Bruce : Oh ! Oui ! Enfin, je n’y ai pas passé des semaines. Nan, je ne l’ai même pas vraiment écrit. Je veux dire que, comme pour mes vidéos j’ai écris une espèce de plan en quelques points, là c’est juste un peu plus détaillé, ce n’est pas écrit. C’est comme ça que je marche… Il m’avait demandé Jean-Christophe, il m’avait dit « Si tu veux écrire un texte y a pas de problème ». Mais si j’écris un texte ça veut dire que je le joue et je ne suis pas comédien. J’ai peur que si je récite un texte ça fasse un peu récitation. Jean-Christophe m’a vraiment cadré pour la mise en scène parce que là je faisais n’importe quoi. J’arrivais la main dans la poche et je disais « Bonjour, je vais vous raconter des trucs. » mais sinon le texte c’est moi.

G.G : Y a-t-il un moment particulier pour toi ?

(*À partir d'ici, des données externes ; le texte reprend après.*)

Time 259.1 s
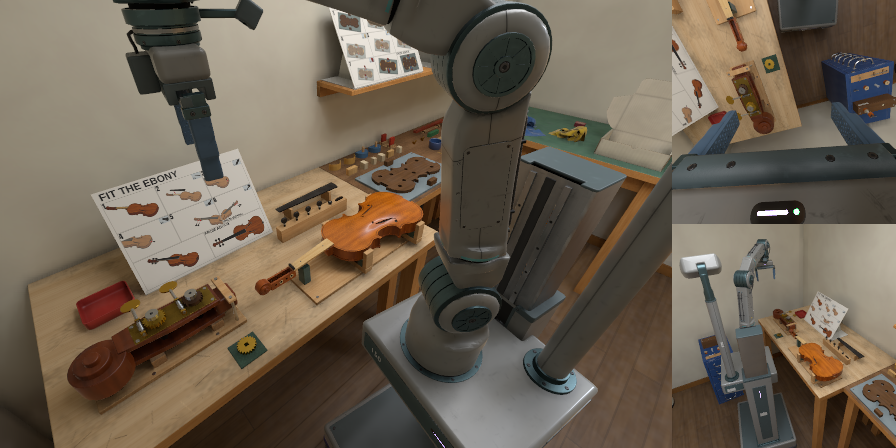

Bruce : Ça a l’air de rien, mais c’est un truc de dingue, c’est que quand Alexandre salue il m’appelle pour me faire saluer avec lui. Et ça je le vis d’une certaine manière, parce que pour moi, ça n’existe pas une première partie qui vient saluer avec l’artiste à la fin, je n’ai jamais vu ça. Pour moi, je ne veux pas le dire de manière pompeuse, mais ça me donne l’impression d’être plus là en qualité de guest… Je fais plus un caméo sur son Exoconférence qu’une première partie. Le fait est que je fais la première partie, mais j’ai plus l’impression d’être un invité spécial qui fait un truc au début. Pour moi c’est important d’être là tous les soirs, pour que les gens me voient avec lui comme ça. En plus, en général, quand j’arrive les gens dans la salle sont déjà en train de gueuler donc quand Alexandre m’appelle les gens regueulent. Y a la moitié de la salle qui ne me connait pas mais les gens sont contents, ils ont vu un spectacle de dingue donc ils gueulent. Mais ça… on pourrait dire à ce moment-là : « Je vends ma bagnole » ou « Je fume la moquette », les gens gueuleraient pareil. Les foules c’est ça, à un moment les gens sont dans un truc, l’ensemble réfléchit moins que chacun indépendamment.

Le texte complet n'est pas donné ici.